Related paper: Unsupervised Modeling of Twitter Conversations;
Alan Ritter, Colin Cherry, Bill Dolan, NAACL 2010
Focus paper: Characterizing Microblogs with Topic Models
The related paper I read this week proposes an unsupervised method for discovering dialogue structure or "dialogue acts" in twitter conversations. The idea was to automatically extract information that says something about the nature of the interactions between people in new mediums such as twitter. This is a pretty cool problem since the conversational aspects of English or any language seem to be one of the harder problems one could pose in NLP. The authors crawled Twitter using its API and obtained the posts of a sample of users, and all the replies to their posts, extracting entire conversation trees. All the data amounted to 1.3 million conversations. Only 10,000 random conversations are used, and scaling the models to the entire corpus is left for future work. The authors introduce three models, the EM Conversation model, the Conversation+Topic model, and the Bayesian Conversation model, the second being an extension of the first.
The Conversation+Topic model is basically a modified HMM borrowed from some previous work on multi-document summarization. Just using the Conversational model wasn't quite good enough since topic and dialogue structure were mixed in the results and the focus is on dialogue structure. They use an LDA framework to modify the model to account for topic and thus separate content words from dialogue indicators. For the inference engine, the HMM dp is swapped for Gibbs sampling. Slice sampling is also applied.

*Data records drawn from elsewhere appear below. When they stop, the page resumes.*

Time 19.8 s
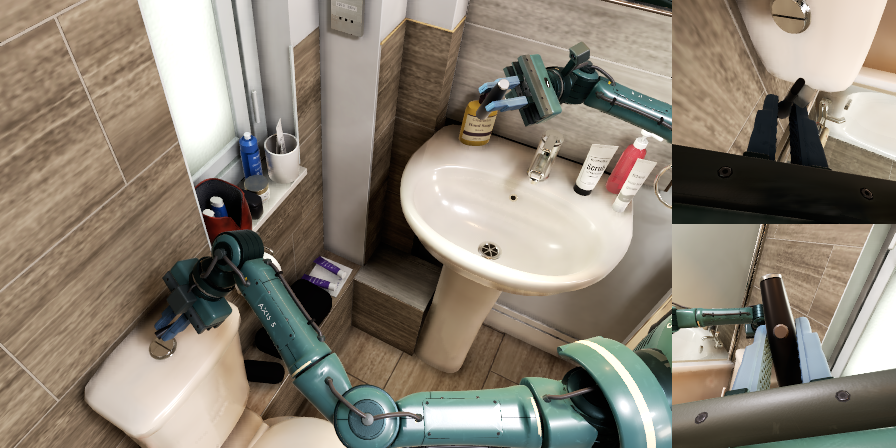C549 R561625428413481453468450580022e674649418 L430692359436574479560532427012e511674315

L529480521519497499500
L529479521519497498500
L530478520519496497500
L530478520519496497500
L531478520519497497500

To evaluate the set of generated dialogue acts, the authors examine both qualitative and quantitive evaluations. The qualitative evaluation really only focuses on the Conversation+Topic model, and they go through a 10-act model, showing the probability on the transitions between dialogue acts. Most of the acts are reasonable and do a good job of illustrating the fact that Twitter is a microblog. They also display word lists and example posts for each Dialogue Act which are fairly convincing. For quantitative evaluation the paper introduces a new task of conversation ordering, that is given a random set of conversations, all permutations of the conversations are generated and the probability of each permutation is evaluated as if it were an unseen conversation. It appears that although useful, this metric does not directly imply anything about the interpretability of the model.
It seems the paper does a decent job at planting a first step in terms of unsupervised dialogue act tagging. The work done doesn't seem overly complex, but the observations and data they collected seems like they could be useful for at least a couple more runs.